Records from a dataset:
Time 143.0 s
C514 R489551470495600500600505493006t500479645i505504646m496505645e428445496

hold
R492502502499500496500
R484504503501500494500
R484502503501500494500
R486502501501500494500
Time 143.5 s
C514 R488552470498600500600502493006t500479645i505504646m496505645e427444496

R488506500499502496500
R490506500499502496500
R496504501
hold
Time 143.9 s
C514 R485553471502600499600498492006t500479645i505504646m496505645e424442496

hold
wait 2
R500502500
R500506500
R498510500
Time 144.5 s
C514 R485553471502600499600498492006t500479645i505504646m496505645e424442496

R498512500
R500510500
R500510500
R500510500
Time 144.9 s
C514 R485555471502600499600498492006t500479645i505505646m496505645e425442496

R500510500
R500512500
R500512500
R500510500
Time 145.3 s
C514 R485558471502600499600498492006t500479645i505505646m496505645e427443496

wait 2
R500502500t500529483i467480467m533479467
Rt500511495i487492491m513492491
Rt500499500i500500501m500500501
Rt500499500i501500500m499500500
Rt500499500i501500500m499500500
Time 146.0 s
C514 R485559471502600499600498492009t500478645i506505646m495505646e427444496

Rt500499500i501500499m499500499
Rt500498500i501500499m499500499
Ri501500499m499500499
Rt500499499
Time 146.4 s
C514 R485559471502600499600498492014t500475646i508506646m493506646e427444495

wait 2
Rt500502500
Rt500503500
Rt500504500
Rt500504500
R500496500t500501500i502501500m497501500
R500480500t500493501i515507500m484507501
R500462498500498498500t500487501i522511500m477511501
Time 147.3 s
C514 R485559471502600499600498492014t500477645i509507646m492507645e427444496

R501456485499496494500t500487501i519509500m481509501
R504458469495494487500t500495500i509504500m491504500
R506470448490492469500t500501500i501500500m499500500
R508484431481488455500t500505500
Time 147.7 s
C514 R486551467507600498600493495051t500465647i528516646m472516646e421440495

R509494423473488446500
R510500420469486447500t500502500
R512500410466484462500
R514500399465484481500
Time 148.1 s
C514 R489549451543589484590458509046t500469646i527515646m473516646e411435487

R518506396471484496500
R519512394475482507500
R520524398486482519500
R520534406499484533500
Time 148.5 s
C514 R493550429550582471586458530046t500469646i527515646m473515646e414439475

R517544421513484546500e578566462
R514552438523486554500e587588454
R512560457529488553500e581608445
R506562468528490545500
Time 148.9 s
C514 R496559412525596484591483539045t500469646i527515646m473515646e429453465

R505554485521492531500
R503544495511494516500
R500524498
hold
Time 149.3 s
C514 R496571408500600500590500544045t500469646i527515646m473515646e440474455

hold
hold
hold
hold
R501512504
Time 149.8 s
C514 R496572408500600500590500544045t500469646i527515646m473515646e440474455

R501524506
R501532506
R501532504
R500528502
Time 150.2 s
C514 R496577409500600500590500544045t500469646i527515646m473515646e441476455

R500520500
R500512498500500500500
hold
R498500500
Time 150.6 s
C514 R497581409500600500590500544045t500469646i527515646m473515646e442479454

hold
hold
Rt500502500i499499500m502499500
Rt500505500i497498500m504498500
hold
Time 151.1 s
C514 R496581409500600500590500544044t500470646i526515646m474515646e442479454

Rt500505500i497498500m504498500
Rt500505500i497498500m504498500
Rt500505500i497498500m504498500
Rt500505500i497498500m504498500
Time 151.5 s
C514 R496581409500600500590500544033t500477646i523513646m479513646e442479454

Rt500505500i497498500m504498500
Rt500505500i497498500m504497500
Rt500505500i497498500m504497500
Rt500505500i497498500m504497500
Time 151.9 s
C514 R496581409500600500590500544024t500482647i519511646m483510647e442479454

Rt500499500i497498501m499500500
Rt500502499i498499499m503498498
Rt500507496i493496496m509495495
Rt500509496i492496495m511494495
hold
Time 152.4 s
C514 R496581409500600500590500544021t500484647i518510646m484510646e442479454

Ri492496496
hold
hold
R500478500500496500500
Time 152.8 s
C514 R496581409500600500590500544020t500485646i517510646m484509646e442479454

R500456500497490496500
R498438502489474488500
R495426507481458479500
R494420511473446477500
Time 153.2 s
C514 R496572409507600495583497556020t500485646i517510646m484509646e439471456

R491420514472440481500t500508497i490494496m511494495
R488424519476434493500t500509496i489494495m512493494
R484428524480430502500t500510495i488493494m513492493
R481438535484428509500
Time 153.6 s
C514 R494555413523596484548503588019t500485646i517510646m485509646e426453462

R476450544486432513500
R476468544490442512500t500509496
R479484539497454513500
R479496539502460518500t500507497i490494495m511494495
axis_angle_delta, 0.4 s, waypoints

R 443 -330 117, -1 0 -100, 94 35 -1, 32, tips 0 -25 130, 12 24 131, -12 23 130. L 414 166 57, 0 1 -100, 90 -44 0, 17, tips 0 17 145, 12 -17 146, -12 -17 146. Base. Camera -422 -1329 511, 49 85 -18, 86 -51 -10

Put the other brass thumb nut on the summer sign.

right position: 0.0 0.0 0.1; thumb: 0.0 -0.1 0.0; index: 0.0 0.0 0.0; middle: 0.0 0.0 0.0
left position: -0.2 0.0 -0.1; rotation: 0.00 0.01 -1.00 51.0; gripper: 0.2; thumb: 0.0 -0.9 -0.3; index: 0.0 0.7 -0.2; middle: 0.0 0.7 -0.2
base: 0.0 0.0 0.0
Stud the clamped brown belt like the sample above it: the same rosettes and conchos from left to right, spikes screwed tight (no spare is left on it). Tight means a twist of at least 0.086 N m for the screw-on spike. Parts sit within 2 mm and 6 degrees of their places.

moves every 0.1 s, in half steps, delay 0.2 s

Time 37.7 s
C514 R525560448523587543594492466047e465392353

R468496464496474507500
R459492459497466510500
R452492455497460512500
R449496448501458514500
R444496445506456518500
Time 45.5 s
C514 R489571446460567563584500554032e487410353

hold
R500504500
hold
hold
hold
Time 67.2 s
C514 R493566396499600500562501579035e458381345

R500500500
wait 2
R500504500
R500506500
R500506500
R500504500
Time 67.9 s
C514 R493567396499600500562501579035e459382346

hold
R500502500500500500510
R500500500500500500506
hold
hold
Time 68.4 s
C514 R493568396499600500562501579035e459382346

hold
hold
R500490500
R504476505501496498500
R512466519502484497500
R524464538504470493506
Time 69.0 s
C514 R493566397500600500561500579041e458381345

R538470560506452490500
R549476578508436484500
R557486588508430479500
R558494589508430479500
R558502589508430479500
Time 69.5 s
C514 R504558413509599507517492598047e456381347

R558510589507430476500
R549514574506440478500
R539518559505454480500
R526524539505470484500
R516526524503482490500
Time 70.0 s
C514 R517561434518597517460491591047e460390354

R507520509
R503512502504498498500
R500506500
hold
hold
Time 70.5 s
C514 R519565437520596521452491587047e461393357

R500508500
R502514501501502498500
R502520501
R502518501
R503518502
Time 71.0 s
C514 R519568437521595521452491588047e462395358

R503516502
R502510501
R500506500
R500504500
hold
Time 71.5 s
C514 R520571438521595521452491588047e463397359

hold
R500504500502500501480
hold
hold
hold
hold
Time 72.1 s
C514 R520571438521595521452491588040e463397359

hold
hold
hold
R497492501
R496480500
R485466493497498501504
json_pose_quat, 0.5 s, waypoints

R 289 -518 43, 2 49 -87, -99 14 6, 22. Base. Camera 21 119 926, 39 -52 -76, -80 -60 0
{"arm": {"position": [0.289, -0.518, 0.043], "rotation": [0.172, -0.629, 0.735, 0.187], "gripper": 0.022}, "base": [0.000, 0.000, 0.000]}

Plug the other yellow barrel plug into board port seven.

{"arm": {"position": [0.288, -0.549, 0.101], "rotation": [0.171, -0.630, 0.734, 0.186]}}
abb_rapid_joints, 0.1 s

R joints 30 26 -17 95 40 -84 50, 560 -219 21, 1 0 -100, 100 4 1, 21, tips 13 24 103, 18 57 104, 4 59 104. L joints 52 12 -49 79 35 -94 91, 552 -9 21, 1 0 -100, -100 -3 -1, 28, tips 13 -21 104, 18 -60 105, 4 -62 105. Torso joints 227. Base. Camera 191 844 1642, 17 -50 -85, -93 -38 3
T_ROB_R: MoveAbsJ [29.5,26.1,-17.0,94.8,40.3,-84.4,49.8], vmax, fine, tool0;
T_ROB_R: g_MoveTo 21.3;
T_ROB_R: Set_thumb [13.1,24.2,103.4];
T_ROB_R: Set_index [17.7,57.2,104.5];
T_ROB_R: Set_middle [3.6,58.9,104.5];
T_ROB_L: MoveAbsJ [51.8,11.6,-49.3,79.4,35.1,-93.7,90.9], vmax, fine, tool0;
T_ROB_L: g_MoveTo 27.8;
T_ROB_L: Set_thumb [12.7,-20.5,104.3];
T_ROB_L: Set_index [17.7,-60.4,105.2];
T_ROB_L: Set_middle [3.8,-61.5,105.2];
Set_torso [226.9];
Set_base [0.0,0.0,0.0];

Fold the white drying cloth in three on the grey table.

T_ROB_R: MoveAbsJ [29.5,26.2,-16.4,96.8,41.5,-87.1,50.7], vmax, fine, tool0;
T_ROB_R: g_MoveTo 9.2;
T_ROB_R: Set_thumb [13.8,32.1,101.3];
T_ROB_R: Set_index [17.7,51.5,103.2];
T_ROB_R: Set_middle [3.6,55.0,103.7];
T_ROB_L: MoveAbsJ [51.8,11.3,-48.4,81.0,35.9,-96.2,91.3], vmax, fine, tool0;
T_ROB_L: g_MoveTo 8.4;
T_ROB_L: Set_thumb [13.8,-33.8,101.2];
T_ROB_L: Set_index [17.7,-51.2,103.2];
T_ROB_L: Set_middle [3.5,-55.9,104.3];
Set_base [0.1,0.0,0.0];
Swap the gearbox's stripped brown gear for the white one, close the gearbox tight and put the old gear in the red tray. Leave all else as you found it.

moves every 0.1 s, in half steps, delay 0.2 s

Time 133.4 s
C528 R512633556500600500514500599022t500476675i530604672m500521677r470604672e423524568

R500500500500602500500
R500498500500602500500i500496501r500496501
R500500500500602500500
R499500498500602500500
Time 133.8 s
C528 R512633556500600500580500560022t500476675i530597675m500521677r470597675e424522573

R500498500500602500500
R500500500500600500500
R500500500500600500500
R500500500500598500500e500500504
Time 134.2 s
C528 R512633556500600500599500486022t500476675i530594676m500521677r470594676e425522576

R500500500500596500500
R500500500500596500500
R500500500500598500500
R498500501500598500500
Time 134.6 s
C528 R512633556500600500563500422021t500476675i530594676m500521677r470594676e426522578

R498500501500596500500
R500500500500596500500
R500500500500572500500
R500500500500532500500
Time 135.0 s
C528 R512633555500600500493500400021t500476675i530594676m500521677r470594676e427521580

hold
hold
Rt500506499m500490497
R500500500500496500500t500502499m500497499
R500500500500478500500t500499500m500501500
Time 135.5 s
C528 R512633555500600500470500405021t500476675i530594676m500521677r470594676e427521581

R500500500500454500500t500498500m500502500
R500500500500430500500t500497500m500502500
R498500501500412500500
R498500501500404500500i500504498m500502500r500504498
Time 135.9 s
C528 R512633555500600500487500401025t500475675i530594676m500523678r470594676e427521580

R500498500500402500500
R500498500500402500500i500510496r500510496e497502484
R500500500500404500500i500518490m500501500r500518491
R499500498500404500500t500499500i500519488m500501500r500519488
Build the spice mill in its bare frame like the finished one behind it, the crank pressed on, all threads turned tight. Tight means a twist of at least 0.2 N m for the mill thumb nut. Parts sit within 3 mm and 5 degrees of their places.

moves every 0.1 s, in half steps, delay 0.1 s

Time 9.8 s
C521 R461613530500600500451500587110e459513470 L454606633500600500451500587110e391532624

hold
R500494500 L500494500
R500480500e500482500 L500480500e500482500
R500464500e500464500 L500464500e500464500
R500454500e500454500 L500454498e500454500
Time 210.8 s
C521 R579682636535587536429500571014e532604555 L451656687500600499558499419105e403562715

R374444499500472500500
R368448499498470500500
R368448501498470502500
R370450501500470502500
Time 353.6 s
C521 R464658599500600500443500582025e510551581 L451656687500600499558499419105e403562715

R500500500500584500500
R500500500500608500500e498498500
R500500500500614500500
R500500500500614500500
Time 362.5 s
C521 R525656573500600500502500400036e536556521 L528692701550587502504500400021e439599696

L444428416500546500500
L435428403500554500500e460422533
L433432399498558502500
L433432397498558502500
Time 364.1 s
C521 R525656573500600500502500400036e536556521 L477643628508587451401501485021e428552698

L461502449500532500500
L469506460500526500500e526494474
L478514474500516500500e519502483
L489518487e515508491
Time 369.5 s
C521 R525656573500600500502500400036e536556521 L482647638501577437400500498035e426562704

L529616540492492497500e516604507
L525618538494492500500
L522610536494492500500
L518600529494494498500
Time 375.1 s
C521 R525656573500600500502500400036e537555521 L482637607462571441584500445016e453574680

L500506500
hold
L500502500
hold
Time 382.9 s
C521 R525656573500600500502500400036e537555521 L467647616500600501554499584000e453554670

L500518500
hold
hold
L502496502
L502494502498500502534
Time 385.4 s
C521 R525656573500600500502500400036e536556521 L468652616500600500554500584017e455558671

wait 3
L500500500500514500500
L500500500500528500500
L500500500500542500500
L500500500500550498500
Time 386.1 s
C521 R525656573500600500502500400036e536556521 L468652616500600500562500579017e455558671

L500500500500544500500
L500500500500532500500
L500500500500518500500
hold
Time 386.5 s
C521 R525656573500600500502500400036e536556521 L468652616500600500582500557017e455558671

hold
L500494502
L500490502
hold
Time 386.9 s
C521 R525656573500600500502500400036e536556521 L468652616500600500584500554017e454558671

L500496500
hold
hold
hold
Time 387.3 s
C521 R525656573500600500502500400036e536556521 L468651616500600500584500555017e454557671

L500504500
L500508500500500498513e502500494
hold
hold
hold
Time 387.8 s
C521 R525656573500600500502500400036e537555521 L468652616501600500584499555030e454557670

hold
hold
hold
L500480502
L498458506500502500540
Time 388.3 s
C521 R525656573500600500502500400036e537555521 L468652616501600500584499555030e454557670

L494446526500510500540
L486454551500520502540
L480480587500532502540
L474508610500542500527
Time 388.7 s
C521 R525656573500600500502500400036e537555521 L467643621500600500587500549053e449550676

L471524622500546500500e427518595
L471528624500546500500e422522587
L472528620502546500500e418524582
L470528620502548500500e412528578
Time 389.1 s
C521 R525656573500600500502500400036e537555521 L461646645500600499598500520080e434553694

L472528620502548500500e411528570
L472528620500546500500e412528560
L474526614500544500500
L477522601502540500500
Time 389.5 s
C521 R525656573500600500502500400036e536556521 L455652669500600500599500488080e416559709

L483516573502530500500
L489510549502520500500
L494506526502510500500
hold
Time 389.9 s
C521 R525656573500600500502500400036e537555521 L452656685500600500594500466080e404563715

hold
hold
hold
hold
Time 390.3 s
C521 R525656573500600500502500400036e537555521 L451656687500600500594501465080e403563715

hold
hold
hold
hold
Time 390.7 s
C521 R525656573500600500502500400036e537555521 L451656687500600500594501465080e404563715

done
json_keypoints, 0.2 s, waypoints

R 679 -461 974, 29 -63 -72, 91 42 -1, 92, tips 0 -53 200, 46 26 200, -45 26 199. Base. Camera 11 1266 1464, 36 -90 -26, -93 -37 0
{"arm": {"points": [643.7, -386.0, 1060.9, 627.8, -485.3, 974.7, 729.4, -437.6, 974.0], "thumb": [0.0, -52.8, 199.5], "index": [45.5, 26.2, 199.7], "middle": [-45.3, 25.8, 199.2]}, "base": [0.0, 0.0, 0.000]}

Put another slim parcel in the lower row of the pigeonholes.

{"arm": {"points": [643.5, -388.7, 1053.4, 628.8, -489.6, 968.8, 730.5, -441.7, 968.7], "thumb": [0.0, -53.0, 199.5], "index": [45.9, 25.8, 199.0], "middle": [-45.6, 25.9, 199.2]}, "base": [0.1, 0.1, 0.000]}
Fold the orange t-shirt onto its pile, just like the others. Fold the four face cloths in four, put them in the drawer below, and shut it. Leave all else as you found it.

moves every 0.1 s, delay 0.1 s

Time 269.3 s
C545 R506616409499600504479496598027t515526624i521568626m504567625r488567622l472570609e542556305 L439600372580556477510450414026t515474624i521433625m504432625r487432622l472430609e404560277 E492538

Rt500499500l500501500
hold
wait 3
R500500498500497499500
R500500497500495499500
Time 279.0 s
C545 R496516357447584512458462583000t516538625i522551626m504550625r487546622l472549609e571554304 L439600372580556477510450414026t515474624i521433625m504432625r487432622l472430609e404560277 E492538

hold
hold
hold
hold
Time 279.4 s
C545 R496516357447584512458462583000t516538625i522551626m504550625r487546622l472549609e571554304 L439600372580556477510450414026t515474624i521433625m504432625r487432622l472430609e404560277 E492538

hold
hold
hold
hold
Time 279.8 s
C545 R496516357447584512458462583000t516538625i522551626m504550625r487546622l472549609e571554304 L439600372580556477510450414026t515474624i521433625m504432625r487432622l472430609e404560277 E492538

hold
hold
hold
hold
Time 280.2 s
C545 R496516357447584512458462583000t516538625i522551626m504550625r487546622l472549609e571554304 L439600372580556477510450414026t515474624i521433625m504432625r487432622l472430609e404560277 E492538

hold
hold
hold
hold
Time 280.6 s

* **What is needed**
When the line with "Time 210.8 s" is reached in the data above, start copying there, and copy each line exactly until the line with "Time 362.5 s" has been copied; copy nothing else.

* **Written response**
Time 210.8 s
C521 R579682636535587536429500571014e532604555 L451656687500600499558499419105e403562715

R374444499500472500500
R368448499498470500500
R368448501498470502500
R370450501500470502500
Time 353.6 s
C521 R464658599500600500443500582025e510551581 L451656687500600499558499419105e403562715

R500500500500584500500
R500500500500608500500e498498500
R500500500500614500500
R500500500500614500500
Time 362.5 s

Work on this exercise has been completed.